Free on the Fourth


It’s the 4th of July, so let’s cover a few appropriate words, starting with freedom. Apropos of the holiday, the meaning that springs to mind is “exemption from arbitrary, despotic, or autocratic control; independence; civil liberty.”

The free- part of this word goes back to an Old English and Germanic sense. As opposed to a slave or servant, a free member of a household was related by kinship to the head of the household. Related words in various languages included endearment, love, and friend. The -dom suffix signified a state or condition. So it’s a homely and relatively uncomplicated word.

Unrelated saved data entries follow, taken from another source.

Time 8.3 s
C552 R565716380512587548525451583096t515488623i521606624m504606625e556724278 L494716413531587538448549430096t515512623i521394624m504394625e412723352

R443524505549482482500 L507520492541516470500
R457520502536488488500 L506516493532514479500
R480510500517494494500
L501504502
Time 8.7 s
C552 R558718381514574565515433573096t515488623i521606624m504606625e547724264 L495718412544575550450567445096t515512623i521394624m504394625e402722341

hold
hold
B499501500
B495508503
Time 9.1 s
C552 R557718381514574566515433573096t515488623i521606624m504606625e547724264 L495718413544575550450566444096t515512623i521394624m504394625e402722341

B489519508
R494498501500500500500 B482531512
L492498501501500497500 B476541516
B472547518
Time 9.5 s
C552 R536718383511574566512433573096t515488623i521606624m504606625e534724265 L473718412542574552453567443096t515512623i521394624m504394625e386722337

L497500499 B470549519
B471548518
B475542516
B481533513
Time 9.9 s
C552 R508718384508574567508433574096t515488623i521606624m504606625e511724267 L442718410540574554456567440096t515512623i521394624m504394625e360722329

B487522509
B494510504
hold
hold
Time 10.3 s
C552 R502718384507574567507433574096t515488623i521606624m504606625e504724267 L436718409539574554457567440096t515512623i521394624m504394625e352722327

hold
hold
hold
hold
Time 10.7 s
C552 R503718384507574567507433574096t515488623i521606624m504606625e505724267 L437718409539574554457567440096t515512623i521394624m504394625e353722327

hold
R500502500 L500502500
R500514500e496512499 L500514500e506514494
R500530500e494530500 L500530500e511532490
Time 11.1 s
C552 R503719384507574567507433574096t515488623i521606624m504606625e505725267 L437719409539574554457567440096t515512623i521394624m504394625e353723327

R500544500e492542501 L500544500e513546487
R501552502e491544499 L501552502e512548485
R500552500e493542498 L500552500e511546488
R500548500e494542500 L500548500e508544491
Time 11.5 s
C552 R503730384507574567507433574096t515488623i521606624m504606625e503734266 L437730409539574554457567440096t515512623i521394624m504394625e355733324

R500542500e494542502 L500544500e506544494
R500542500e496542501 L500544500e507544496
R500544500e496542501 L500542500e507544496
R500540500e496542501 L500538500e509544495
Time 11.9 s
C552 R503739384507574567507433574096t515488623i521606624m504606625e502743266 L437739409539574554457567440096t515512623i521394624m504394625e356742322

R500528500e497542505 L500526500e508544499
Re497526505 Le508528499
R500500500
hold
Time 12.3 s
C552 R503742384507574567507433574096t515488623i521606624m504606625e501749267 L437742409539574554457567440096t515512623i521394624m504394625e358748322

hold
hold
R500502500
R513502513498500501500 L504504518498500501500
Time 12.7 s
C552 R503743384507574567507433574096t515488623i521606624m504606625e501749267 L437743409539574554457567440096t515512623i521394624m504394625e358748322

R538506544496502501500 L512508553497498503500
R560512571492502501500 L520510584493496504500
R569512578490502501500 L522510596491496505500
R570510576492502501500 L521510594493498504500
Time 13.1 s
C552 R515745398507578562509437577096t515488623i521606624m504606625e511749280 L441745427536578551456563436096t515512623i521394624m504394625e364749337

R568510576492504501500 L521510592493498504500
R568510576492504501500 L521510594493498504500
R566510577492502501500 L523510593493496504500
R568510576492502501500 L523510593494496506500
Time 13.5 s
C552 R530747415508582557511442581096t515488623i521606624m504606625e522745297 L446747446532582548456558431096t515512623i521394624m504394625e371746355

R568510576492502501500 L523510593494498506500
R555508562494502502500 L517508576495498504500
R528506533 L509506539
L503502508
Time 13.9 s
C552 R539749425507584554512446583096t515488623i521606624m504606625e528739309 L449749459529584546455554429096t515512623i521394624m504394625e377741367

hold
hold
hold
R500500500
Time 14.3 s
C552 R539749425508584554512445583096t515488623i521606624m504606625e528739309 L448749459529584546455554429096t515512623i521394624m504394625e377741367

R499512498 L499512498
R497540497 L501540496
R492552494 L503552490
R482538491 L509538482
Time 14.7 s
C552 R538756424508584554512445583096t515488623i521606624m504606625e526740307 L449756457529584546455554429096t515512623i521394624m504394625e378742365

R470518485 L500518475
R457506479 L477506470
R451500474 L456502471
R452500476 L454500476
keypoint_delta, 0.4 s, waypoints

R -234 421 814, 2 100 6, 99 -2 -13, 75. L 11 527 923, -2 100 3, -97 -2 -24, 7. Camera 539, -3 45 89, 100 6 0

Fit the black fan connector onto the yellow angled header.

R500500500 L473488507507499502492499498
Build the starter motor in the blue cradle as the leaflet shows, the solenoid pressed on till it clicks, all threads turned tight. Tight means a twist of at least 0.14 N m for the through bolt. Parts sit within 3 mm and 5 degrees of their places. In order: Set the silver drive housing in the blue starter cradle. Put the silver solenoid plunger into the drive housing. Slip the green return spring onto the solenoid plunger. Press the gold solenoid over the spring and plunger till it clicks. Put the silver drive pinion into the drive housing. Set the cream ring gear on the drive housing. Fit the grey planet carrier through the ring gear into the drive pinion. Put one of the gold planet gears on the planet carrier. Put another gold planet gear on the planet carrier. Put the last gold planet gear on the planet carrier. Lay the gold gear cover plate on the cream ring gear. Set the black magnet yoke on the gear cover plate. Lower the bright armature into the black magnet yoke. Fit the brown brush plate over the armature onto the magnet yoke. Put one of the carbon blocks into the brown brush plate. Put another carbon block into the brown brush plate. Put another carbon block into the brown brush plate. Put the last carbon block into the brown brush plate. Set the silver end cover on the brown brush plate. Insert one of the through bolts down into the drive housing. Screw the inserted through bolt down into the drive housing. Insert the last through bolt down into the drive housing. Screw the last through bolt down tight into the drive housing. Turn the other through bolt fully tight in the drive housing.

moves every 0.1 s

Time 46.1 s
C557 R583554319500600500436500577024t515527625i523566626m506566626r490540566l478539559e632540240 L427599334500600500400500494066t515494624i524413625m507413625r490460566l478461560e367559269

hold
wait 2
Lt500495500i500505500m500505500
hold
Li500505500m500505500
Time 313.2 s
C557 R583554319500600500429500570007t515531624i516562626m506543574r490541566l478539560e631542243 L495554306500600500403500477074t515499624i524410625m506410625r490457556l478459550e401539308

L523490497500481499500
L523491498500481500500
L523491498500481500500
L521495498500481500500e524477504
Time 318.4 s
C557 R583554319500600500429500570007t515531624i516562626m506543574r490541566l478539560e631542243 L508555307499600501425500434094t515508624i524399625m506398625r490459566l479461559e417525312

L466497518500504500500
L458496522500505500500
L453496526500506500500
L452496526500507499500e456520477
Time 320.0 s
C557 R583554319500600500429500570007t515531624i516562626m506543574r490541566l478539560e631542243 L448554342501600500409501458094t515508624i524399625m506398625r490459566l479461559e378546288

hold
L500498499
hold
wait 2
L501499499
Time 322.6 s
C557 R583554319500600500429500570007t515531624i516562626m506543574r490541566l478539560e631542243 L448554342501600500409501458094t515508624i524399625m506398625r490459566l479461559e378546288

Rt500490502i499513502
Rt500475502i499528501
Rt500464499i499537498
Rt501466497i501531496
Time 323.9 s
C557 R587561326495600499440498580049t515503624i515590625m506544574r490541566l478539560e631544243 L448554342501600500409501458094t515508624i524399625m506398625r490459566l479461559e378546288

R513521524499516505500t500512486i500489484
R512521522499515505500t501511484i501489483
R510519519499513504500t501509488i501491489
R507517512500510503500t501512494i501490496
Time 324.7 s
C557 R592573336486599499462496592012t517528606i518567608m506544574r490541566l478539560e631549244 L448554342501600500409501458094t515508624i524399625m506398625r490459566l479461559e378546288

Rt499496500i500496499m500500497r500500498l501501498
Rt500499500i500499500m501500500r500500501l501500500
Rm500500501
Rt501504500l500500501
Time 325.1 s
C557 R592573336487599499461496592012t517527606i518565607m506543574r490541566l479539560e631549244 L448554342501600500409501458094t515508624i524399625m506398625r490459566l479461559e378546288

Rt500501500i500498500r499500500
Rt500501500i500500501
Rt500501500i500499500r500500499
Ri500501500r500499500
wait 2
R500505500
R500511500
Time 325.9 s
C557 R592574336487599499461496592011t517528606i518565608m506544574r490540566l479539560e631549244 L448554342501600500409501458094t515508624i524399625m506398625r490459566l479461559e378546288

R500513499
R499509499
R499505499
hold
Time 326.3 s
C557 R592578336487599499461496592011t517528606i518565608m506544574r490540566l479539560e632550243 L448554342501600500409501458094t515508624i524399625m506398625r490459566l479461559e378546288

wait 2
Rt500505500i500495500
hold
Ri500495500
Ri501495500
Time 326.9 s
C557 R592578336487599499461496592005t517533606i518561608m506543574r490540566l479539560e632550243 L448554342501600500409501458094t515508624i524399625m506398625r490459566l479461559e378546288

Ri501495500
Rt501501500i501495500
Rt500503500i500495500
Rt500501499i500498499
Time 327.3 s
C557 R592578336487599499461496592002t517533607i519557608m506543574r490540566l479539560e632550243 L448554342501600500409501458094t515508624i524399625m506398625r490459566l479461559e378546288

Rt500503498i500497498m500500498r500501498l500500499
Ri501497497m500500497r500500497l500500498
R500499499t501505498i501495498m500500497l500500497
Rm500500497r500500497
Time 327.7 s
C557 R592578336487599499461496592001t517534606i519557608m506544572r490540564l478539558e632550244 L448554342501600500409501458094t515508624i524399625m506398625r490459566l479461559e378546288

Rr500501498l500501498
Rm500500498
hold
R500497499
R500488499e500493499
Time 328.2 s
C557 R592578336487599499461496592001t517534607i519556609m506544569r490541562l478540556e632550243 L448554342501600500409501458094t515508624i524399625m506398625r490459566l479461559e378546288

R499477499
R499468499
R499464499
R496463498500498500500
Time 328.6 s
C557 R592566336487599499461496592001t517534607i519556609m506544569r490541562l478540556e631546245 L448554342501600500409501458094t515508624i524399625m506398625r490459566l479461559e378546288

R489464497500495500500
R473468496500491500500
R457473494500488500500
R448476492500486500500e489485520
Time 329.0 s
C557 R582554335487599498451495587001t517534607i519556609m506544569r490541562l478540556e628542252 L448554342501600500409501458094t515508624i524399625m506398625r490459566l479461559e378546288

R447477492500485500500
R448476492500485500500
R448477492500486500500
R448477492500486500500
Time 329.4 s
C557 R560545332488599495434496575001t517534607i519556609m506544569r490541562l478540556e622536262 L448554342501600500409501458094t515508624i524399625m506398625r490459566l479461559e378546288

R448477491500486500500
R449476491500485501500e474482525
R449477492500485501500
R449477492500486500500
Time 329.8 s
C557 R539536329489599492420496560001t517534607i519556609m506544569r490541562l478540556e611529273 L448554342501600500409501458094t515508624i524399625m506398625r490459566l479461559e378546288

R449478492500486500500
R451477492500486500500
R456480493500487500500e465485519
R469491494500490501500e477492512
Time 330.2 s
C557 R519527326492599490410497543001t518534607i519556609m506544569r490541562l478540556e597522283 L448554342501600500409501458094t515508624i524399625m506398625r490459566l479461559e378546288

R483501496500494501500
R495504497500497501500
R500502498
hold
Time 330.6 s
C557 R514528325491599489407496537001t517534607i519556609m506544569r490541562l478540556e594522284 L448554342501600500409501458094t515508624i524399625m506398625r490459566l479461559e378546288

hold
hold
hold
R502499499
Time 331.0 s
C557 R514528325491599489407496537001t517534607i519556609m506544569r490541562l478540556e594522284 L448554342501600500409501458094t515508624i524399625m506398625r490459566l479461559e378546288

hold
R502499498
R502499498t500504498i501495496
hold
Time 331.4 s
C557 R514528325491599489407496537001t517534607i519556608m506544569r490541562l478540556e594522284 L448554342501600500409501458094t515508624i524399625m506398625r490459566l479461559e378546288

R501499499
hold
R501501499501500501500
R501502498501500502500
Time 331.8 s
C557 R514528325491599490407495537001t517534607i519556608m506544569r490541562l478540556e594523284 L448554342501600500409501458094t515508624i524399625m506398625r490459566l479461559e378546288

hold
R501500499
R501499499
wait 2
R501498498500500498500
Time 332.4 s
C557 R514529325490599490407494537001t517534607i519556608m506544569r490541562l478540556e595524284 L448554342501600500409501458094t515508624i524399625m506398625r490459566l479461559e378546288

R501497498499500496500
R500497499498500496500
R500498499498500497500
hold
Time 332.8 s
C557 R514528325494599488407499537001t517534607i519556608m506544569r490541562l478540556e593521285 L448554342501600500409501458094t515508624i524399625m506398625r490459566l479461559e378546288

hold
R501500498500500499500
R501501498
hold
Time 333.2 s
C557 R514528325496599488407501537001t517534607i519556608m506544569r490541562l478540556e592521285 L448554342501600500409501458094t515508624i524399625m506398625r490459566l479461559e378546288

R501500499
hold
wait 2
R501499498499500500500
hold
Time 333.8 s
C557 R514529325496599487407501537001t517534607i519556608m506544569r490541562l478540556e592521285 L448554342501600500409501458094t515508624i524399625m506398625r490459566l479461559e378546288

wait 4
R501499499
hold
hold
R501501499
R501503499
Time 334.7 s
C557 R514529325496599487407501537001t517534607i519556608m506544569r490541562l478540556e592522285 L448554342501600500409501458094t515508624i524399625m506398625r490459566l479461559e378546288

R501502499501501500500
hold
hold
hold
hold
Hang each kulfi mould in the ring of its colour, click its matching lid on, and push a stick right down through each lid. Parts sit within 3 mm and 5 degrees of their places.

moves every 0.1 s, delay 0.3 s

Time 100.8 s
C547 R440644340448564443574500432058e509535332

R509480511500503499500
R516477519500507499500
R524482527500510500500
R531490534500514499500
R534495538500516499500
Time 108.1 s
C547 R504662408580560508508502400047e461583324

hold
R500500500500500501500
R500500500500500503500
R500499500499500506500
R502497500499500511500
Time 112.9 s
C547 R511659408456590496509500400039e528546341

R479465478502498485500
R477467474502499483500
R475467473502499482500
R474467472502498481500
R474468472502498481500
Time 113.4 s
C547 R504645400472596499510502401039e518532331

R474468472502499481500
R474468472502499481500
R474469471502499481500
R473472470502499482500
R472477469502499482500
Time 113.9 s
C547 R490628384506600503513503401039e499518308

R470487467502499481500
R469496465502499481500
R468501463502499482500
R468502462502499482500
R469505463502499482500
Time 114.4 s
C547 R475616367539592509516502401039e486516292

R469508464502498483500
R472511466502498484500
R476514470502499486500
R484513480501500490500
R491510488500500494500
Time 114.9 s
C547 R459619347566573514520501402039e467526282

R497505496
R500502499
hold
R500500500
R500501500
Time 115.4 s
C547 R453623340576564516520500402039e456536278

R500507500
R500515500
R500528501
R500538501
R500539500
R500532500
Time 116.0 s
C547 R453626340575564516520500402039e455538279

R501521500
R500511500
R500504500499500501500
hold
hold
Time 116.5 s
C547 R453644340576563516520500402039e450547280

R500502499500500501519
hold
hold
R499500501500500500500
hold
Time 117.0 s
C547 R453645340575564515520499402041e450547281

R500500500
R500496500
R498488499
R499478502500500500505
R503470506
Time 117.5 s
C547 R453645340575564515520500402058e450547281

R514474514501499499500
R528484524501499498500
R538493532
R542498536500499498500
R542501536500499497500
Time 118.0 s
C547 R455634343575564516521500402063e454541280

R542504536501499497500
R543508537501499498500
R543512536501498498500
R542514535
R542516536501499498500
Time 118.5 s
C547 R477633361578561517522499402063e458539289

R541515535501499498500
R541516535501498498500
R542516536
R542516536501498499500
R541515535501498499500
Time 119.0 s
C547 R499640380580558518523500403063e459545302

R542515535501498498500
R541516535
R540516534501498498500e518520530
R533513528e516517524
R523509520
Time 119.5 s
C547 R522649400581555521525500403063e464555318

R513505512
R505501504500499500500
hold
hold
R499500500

The word liberty tracks back to the Latin adjective liber, free, so we can see why freedom and liberty are considered such tight synonyms. Of the two, freedom is the more general and wide-ranging. Liberty focuses a bit more narrowly on the power to choose. (Complicating things, there was an unconnected Latin noun, liber, that meant either the bark of a tree or a book, since bark was an early writing material.)

Finally, there is independence, which Americans celebrate on this day. Originally, something dependent was hanging down, pendent, like a wasp's nest. This developed into the concept of having one’s existence contingent on someone or something else--in other words, being subordinate. The -in prefix happens to be the negative version, so something independent is not contingent on another; it is free.